Unfortunately, a large number of health professionals, especially those operating outside the big cities, still remain ignorant of FGM, fail to recognise it and are at a loss to know how to treat a mutilated woman in labour and childbirth. It would be of enormous help in making FGM in the United Kingdom a thing of the past if recognising it and knowing how to remedy its complications were to become part of the training for every doctor and midwife and if that training could include teaching the sensitive approach necessary when in contact with African women immigrants, who will be essentially modest and inhibited.
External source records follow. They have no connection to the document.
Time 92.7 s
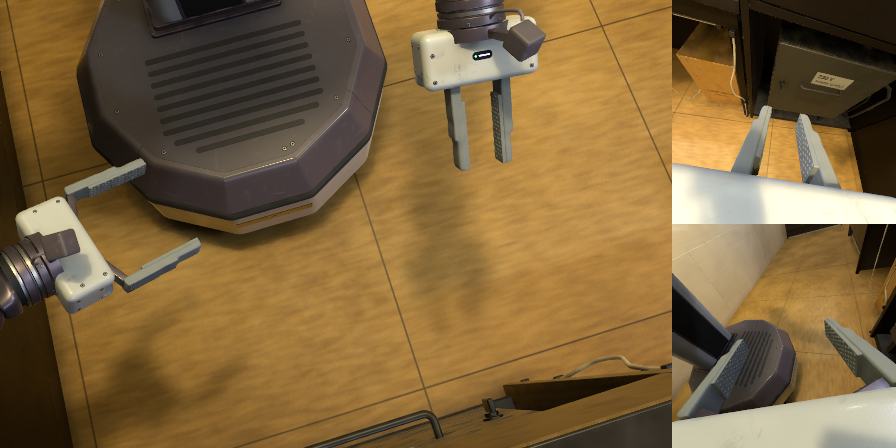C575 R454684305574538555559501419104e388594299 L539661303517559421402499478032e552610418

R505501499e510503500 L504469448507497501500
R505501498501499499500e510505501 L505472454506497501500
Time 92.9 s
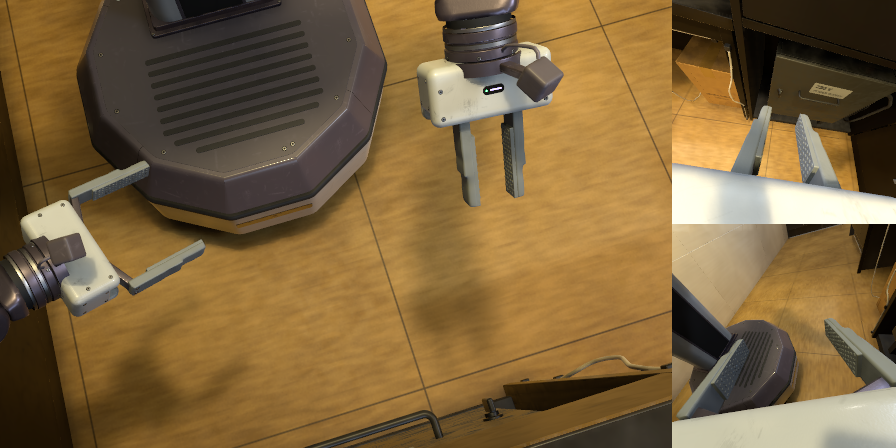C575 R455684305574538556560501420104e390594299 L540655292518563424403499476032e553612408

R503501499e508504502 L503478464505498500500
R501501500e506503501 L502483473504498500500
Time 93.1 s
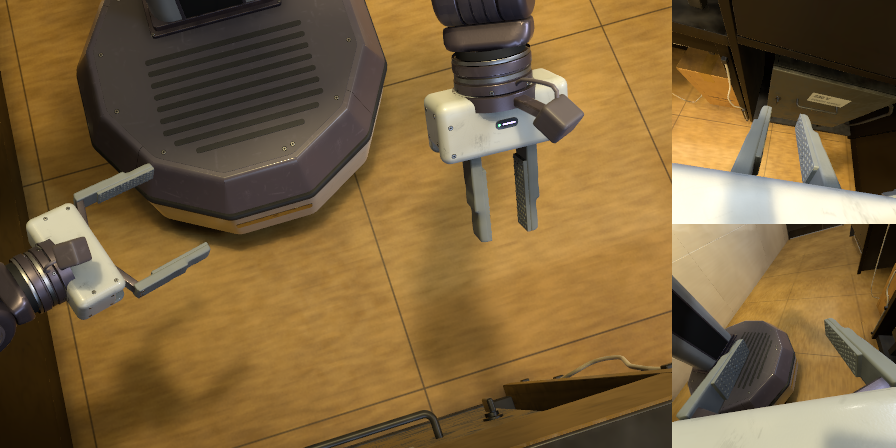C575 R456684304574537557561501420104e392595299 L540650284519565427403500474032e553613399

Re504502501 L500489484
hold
Women in Horn of Africa countries have a saying. It sounds antiquated to our ears—to us whose ideas of sexual relationships and women’s place in society have been so radically transformed in the past half-century—but it represents a reality to African women. It sheds a new light, or perhaps I should say a new darkness, on what most other women would see as happy occasions in their lives. I have quoted it before, but it may be illuminating to quote it again. They say that the three days of sorrow in a woman’s life are the day she is “cut”, the day she is married and the day she gives birth. There is no need to be more explicit. We have only to give it a moment’s thought to understand its dreadful meaning. I ask the Minister whether the Government’s intention is to keep these women in mind and to do all that they can to help the police and the health professionals in their efforts to end the practice of female genital mutilation.